Port: People who believe the 'great replacement' have given up on conservative ideas
If conservatives could set aside "great replacement" fear-mongering, and start believing in conservative ideas again, they might find they could win over a lot of immigrants they're being told to be afraid of.
MINOT, N.D. — The "great replacement" theory, for those of you who don't know, is the idea that leftists are promoting the replacement of white, conservative-leaning Americans with immigrants through policies like open borders.
Some people believe this because they're bigots and nativists who don't like immigrants. Others come to the belief out of misguided frustration with the very real erosion of the quality of life for blue-collar workers, particularly in rural America.

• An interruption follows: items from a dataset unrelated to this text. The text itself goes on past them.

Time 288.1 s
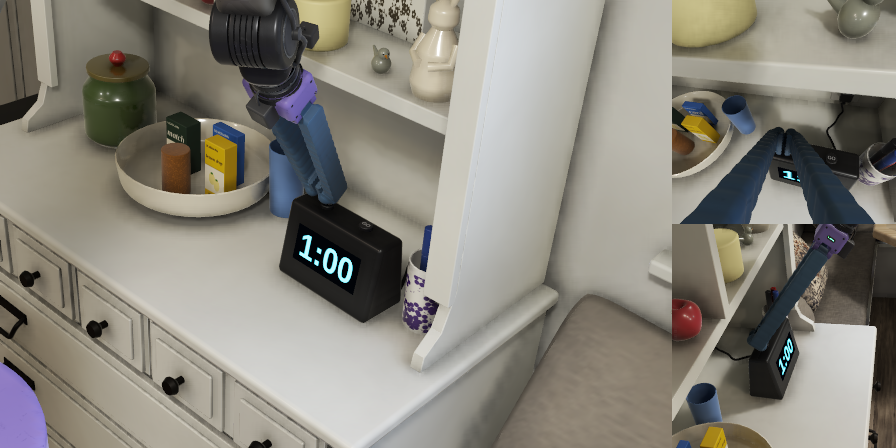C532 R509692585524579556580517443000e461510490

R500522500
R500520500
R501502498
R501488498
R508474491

You're hearing a lot about it in the news right now because the young man who just perpetrated the mass shooting in Buffalo, New York, alluded to the idea in the largely incoherent meanderings he posted online before he took to murder.
Trump-era luminaries from Tucker Carlson to ambitious New York Congresswoman Elise Stefanik to embattled Arizona state Sen. Wendy Rogers have espoused this idea, both before and after the Buffalo massacre, and now Democrats are eschewing a serious and level-headed response to that horrible act of homicide in favor of submission to their censorious impulses.
I loathe Tucker Carlson, specifically, and Trumpism, generally, but blaming that crowd for Buffalo is just plain stupid.
But let's talk, for a moment, about why so many people who think of themselves as conservatives (a term that has lost all meaning in the Trump era) are so enamored with this "great replacement" stuff.
Sure it's handy fuel for populist bonfires, but by believing it, what are conservatives saying about conservatism as a set of ideas and principles?
There's a lot to dislike about America's immigration policy, but putting a pin in that debate for a moment, when conservatives say that new generations of immigrants, however, they got here, will crowd out conservatives, aren't they arguing that conservative ideas will hold no appeal to those immigrants?
Do conservatives really believe that?
This one doesn't.
Conservatism — which is to say the general belief in a market-based economy, limited government and individual responsibility — promotes prosperity. If conservatives say they believe in the "great replacement" then what they're also saying is that our ideas have no appeal to new Americans.
This comes dangerously close to stipulating the argument our leftist friends like to make about conservatism, which is that it's the ideology of racist old white people.
And yet, so many people who describe themselves as conservatives seem intent on becoming precisely what the left accuses them of being.
The confounding thing is that the Trump era has provided us with evidence that the "great replacement" stuff is not just wrong, as a moral question, but wrong as a matter of fact.
For decades we've been told that a growing bloc of Democrat-voting Hispanics was going to crowd Republicans out of the electorate. Republican rhetoric, particularly on issues like illegal immigration, alienates those voters, and their growing numbers would cost Republicans power.
Only, it hasn't worked out that way. Trump, who made immigration demagoguery a cornerstone of his rise to power, not only performed surprisingly among Latino voters in 2016 , he grew that support in 2020.
It turns out, Hispanics aren't some monolithic entity. They're a diverse people, with diverse views. Some of them are legal immigrants who aren't keen on illegal immigration. Many of them are refugees from socialist regimes who are skeptical of the Democratic Party's flirtations with that ugly ideology here in America.
Conservatives have a big opportunity to win over these voters if they could only get over the populist "great replacement" fear-mongering and believe in the power of conservative ideas again.